The witness was thereupon sworn.
Signed: Schweinitz. Signed: Lips.
C. App. 51.
Present:
President of the Court, Schweinitz.
Secretary, Lips.
Neufchâtel, February 18th, 1915.
In the matter for inquiry concerning the events in Dinant, there appeared as witness Staff-Surgeon Dr. Petrenz who, after the importance of the oath had been pointed out to him, was examined as follows:
My name is Max Georg Hand Petrenz. I am 36 years old; Roman Catholic; by profession Dr. med., Staff-Surgeon with the Commander of the Train, XIIth Army Corps.
Questioned on the subject of his examination, he stated the following:
On August 21st and 22nd, 1914, I was in Taviet; on August 23rd the mounted echelon of the General Command started off and reached the Meuse at Les Rivages towards 10 o'clock in the evening. As I learned, the village of Sorinnes had been cleared on August 22nd of all the men and suspicious characters by our troops. When I came to Sorinnes early on the 23rd August I saw a burning house surrounded by our troops. I learned that passing hussars had been fired on from the house, that the house had been searched for the marksmen without result, and that in order to smoke them out of their hiding-places the house had been set on fire. I related this when I had ridden back again to Taviet, to my billet-landlady, a woman of the middle class. She gave it as her opinion that they were certainly, some of them, once more from Dinant. She related further, that suspicious characters had been sent out from Dinant to the surrounding districts; if these did anything to the German troops, the blame was put upon the inhabitants. I gathered from her words that the resistance to the German troops was directly organised in Dinant.
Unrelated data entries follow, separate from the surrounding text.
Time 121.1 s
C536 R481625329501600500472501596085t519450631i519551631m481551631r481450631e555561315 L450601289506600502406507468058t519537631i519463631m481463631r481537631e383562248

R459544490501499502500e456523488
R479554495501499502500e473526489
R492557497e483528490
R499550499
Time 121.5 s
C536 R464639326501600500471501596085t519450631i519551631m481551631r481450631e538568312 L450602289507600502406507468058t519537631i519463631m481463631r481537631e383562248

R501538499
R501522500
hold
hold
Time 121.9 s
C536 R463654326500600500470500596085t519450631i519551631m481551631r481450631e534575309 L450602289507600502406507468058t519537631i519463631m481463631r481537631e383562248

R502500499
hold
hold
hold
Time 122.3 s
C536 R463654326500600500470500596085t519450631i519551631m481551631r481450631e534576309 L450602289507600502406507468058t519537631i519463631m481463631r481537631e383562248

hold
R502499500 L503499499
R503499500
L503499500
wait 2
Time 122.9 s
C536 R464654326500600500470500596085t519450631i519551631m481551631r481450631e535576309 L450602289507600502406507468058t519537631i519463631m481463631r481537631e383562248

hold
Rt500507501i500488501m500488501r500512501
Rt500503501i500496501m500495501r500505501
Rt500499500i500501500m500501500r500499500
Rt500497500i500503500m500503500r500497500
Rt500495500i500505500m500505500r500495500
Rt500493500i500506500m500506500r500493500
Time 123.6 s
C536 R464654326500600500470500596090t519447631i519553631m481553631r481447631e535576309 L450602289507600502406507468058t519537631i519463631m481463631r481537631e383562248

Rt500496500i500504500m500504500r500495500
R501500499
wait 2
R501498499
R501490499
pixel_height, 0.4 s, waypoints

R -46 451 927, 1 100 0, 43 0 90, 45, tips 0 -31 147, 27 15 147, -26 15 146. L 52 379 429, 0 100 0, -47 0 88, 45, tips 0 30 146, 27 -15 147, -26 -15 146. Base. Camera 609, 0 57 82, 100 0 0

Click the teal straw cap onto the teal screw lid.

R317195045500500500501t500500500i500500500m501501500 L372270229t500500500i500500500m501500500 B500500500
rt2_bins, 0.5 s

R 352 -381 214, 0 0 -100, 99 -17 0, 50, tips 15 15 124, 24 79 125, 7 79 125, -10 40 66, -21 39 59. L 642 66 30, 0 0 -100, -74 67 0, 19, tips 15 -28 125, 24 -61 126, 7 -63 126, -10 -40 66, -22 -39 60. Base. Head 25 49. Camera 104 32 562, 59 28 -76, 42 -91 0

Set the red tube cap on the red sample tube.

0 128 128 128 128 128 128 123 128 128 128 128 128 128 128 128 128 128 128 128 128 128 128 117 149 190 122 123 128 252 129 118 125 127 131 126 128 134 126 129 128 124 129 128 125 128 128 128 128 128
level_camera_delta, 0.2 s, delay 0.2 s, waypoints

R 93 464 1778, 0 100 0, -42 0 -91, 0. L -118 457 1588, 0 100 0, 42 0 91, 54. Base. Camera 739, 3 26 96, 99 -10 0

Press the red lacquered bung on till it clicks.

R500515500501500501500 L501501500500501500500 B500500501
Our mounted escort set out from Taviet at three in the afternoon, made a halt for some time to the south of the Sorinnes-Dinant road, and carried out the descent to the Meuse in the ravine which leads to Les Rivages. We reached this point when it was already dark. In the night there came here a large number of women and children who really wanted to go still farther south. As this was attended with great danger, because everything on the way was burning, we detained them there and sheltered them in a large empty house, just opposite the pontoon bridge, where they were safe from the danger of fire. Besides myself, a number of Grenadier officers of the (Guards) Grenadier Regiment No. 100 also looked after the sheltering of the women and children. The next morning, at my request, all the women and children were provided with warm coffee by Captain von Criegern.